Letting the law run its course may not lead to favorable or even expected results. For example,
absent an agreement to the contrary, an assigning tenant, though still liable to its old landlord, is
no longer primarily on the hook for a tenant’s lease obligations. Upon assignment, it becomes a
surety for the obligations; its assignee becomes primarily liable for those obligations. If the
assignee has not assumed the lease, but has only taken possession, it may not even be liable for
some moneys owed under the lease, such as obligations to repay a loan. It also will not be
financially liable for a prior default by its assignor even though it might lose the lease by reason of
such a default. Further, the original assignee will not be liable for the obligations of a subsequent
assignee, just for what happens while it is in possession of the leased premises.
So, think of the common and uncommon situations that can arise if a lease does not cover these
gaps. If the lease (or a separate document, such as the consent to assignment document)
doesn’t make the named tenant primarily liable for the obligations of subsequent tenants by
assignment, a landlord may find itself with the equivalent of a guaranty of collection, not a
guaranty of payment. That would delay the landlord in collecting what it is owed, and “to delay is
to deny.” One remedy is for the lease to state that the named tenant, following an assignment of
its leasehold interest, remains primarily liable for all the tenant’s obligations under the lease
{01717039.DOC;1}
including those of all subsequent assignees. An even more potent provision would make the
tenant and all assignees jointly and severally liable for all tenant obligations under the lease no
matter when incurred.
As to each assignee, if a landlord wants all assignees to be contractually bound to the terms of
the lease as if each were the original, named tenant, the parties can do so by way of the lease or
by requiring an express assumption of the lease by each assignee as a condition of a valid
assignment.
Sublettings
A subletting does not change the original landlord-tenant relationship. The subtenant is not in
privity of contract with the landlord. It isn’t even in privity of estate with the landlord. It may have
possession of the premises through its own (sub)landlord – the original tenant – but it isn’t liable
for the debts and obligations of the named tenant. Notwithstanding the subletting, its landlord, the
named tenant, remains in possession of the leased premises by reason of the lease. What the
tenant has done, vis-a-vis the subletting, is to encumber its right of possession by conveying a
portion (in time, space or both) to its selected subtenant. By that conveyance, the original tenant
is in privity of estate with its subtenant.

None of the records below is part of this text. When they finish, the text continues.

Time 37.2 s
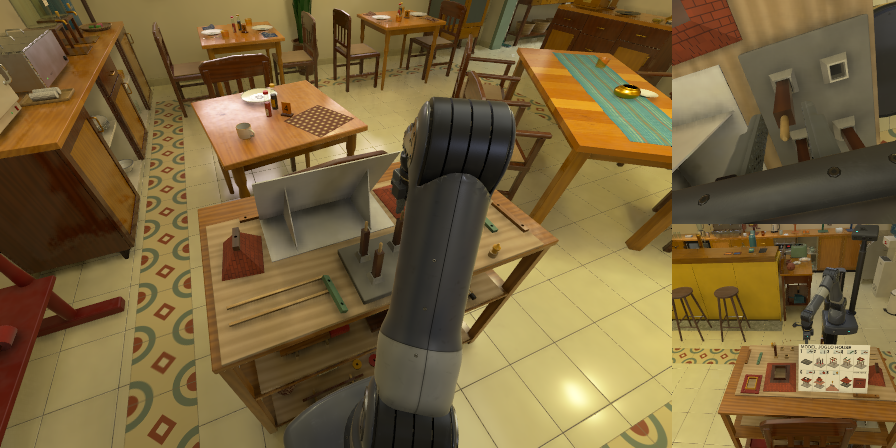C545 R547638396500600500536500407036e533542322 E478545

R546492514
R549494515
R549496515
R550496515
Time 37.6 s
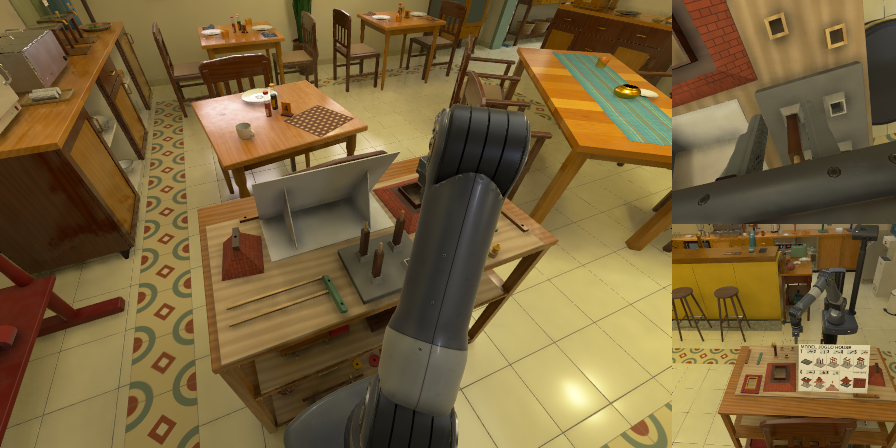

In 1928, a Maine court described the difference between an assignment and a subletting when it
comes to leasehold estates by writing: “…an assignment creates no new estate, but transfers an
existing estate into new hands, while a sublease creates an entire new estate.”

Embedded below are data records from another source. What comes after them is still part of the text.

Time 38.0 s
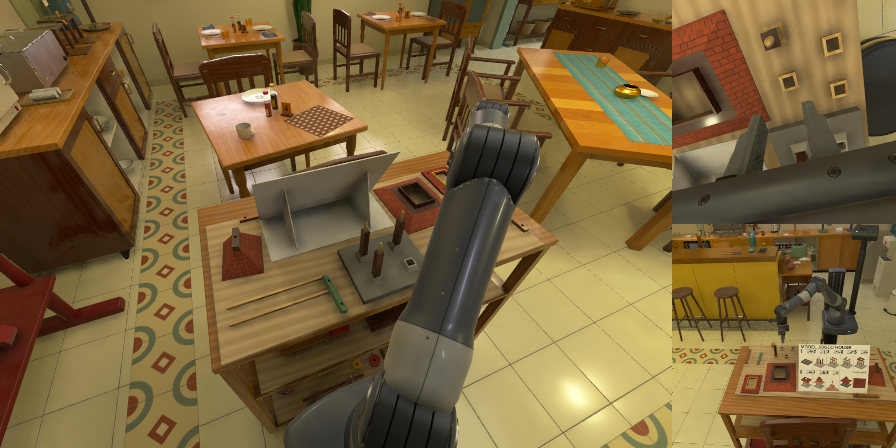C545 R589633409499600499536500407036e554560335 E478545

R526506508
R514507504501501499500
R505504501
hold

It shouldn’t go unnoted that parties may self-characterize their transaction as a subletting or as an
assignment, but the details of the actual possessory grant will trump any labels. The essential
distinction between an assignment and a subletting is that in a subletting, the transferring tenant
reserves some reversionary right. With the exception of some possible twists inherent in an
“assignment pro tanto,” to be a subletting, the quantum of rights granted to a subtenant cannot be
the entirety of what the purported sublandlord possesses. Plainly speaking, a subletting for the
entire lease term and for the entire leased space can, and most probably will, be characterized as
an assignment. Whether a withholding of some element of a contractual right, as distinguished
from a possessory right, alone, will cause a purported sublease of the entire leased premises for
the entire lease term to be treated as a subletting is a question of state law, with the answer, if
findable at all, to be found in that state’s case law.